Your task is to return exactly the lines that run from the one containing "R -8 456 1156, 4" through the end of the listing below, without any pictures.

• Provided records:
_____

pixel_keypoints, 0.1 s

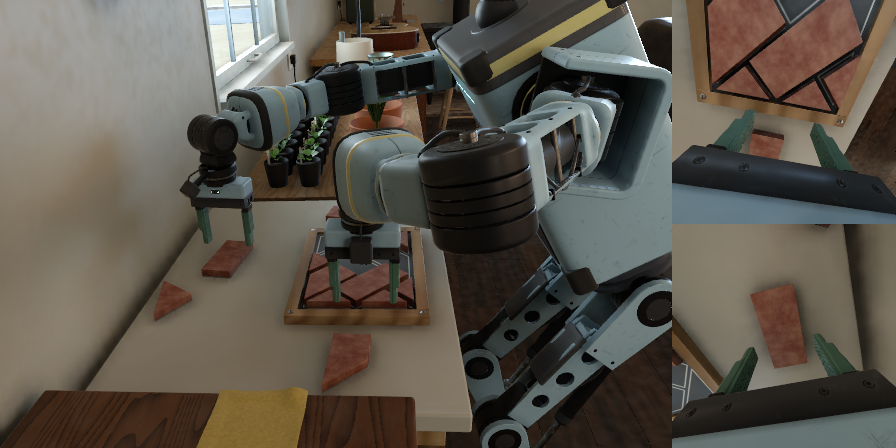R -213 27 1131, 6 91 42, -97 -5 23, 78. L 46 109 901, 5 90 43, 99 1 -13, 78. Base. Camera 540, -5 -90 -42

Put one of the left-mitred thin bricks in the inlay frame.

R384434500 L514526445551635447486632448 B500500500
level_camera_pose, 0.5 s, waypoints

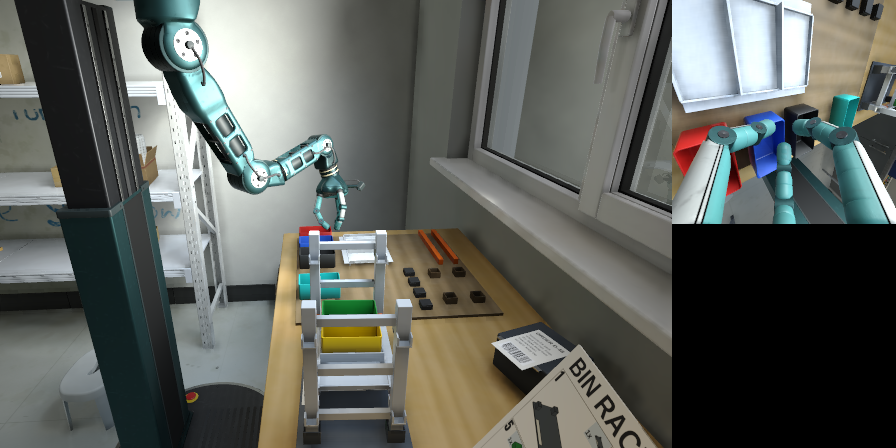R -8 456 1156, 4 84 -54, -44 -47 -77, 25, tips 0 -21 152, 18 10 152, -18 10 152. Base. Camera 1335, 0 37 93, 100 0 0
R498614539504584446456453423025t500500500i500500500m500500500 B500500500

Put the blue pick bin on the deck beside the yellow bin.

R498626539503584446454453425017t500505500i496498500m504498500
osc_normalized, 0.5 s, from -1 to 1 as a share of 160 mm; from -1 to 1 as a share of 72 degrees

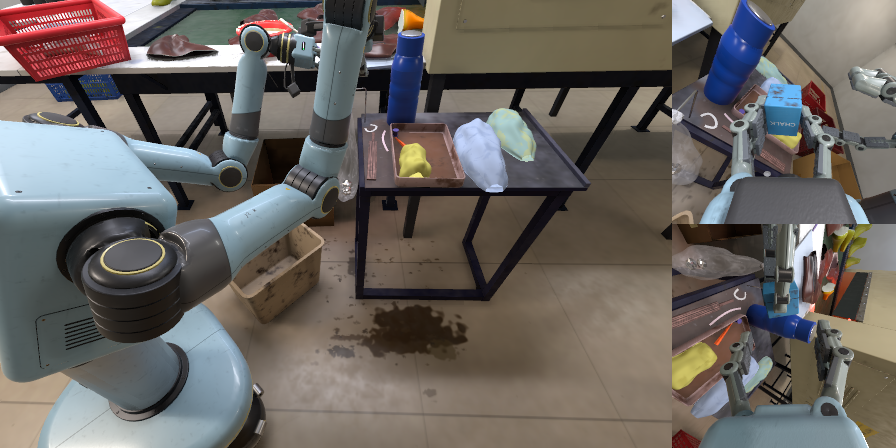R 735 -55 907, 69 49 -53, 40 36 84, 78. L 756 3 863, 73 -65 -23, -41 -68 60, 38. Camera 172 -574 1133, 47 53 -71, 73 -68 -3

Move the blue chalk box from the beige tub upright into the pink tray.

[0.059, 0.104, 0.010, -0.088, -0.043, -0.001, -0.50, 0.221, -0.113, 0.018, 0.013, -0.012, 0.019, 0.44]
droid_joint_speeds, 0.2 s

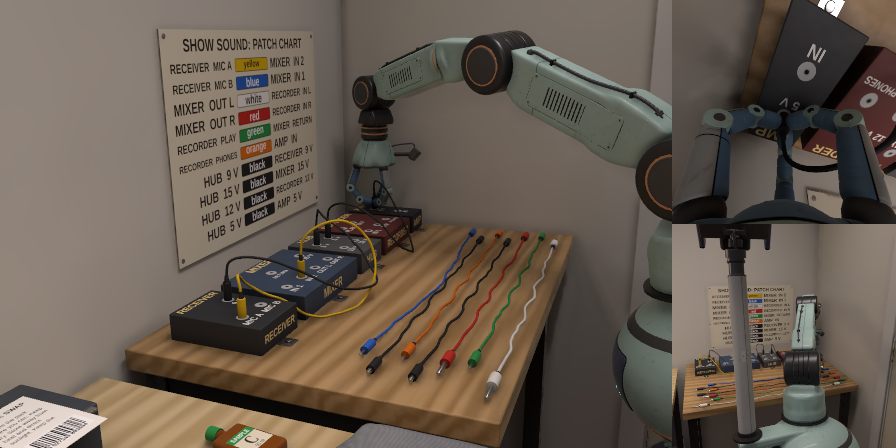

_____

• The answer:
R -8 456 1156, 4 84 -54, -44 -47 -77, 25, tips 0 -21 152, 18 10 152, -18 10 152. Base. Camera 1335, 0 37 93, 100 0 0
R498614539504584446456453423025t500500500i500500500m500500500 B500500500

Put the blue pick bin on the deck beside the yellow bin.

R498626539503584446454453425017t500505500i496498500m504498500
osc_normalized, 0.5 s, from -1 to 1 as a share of 160 mm; from -1 to 1 as a share of 72 degrees

R 735 -55 907, 69 49 -53, 40 36 84, 78. L 756 3 863, 73 -65 -23, -41 -68 60, 38. Camera 172 -574 1133, 47 53 -71, 73 -68 -3

Move the blue chalk box from the beige tub upright into the pink tray.

[0.059, 0.104, 0.010, -0.088, -0.043, -0.001, -0.50, 0.221, -0.113, 0.018, 0.013, -0.012, 0.019, 0.44]
droid_joint_speeds, 0.2 s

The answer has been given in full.